You are absolutely right though about the methodological issues with any qualitative ranking system. Those problems are even worse though when the judgments of quality are made by individuals without any checks in place. I think that an important benefit of having a codified ranking system comes with the opportunity that it provides to specifically attend to those problematic issues and *try* to resist the biases at play (I emphasize 'try' because any attempt will almost certainly fail). Even if this doesn't actually work in combating the problems, the publication of a system of rankings affords us the chance to explicitly point out those problems and hopefully help people understand the ways in which the rankings may have been adulterated. This is something that I think has not been done well enough in the PGR, but has been attended to in some of the alternatives that others are working on.

I think this last point is really the strongest point in favor of maintaining rankings: when we have some formal system of ranking and publish it, we give ourselves the opportunity to make explicit disclaimers and point out just these issues.

Marcus Arvan

Hi Ted: I agree with your first set of points. People will always rank programs. My suggestion, though, is that it is better for people to rank programs *informally*, in a decentralized way, rather than through formal "reports."

Decentralized rankings--each person having their own judgments--can be expected to involve great diversity. I may rank things differently than you, etc. Individuals ranking departments informally isn't necessarily bad.

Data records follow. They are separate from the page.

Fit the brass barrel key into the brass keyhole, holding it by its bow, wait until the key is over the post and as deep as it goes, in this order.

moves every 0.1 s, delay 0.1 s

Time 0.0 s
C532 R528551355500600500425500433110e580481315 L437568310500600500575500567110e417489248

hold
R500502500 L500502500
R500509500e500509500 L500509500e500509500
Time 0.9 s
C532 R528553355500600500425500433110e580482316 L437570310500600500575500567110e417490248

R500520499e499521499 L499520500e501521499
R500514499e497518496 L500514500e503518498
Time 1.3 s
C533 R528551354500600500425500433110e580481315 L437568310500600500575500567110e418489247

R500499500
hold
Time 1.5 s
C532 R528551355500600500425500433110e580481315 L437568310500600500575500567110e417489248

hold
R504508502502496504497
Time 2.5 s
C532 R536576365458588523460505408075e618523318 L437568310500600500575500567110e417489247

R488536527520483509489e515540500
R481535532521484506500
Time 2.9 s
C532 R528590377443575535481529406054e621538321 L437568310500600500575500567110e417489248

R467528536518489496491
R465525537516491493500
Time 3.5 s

What I think *is* problematic are formal reports where some in-group's rankings/philosophical preferences have sway over the discipline as a whole, codifying that group's rankings/preferences as more or less definitive throughout the discipline.

Ted Shear

Hi Marcus, thanks for the reply! I think you've put your finger right on where we seem to disagree. You suggest, "it is better for people to rank programs *informally*, in a decentralized way, rather than go through formal reports." My concern is that if we don't employ a straightforward and transparent methodology for rankings, then its very likely that the responses of a large number of people will be deeply tainted with the implicit biases that we all know and love... errr hate. If we have a codified system of ranking, then sure they'll be susceptible to those biases (and other problems that you note and I'll get to), but at least we'll have the opportunity to try to actively set things up to avoid falling victim to them and (if nothing else) explicitly point out that they are surely confounding factors.

You're totally right that comparatively a single ranking aggregated from the reports of various individuals will express less diversity than the total set of individual's rankings. That said, this won't matter for those who are in most need of a metric for evaluation (i.e. undergraduates who come from smaller departments). I suspect that in many cases, those people will be in much worse shape.

But ultimately, I entirely agree with your last point that what is problematic is any formal report "where some in-group's rankings/philosophical preferences have sway over the discipline as a whole, codifying that group's rankings/preferences as more or less definitive throughout the discipline". I do think that this is a really important thing that we need to work to protect against, but it doesn't speak against having a codified system of ranking. This was very obviously an egregious deficiency of the PGR and hopefully whatever replaces it (assuming that something does) acknowledges this concern and tries to protect against it.

Marcus Arvan

Hi Ted: Thanks for your reply. I have to confess that I find the argument pretty compelling, but I still wonder whether formal reports will do a better job of counteracting implicit bias than a more decentralized alternative.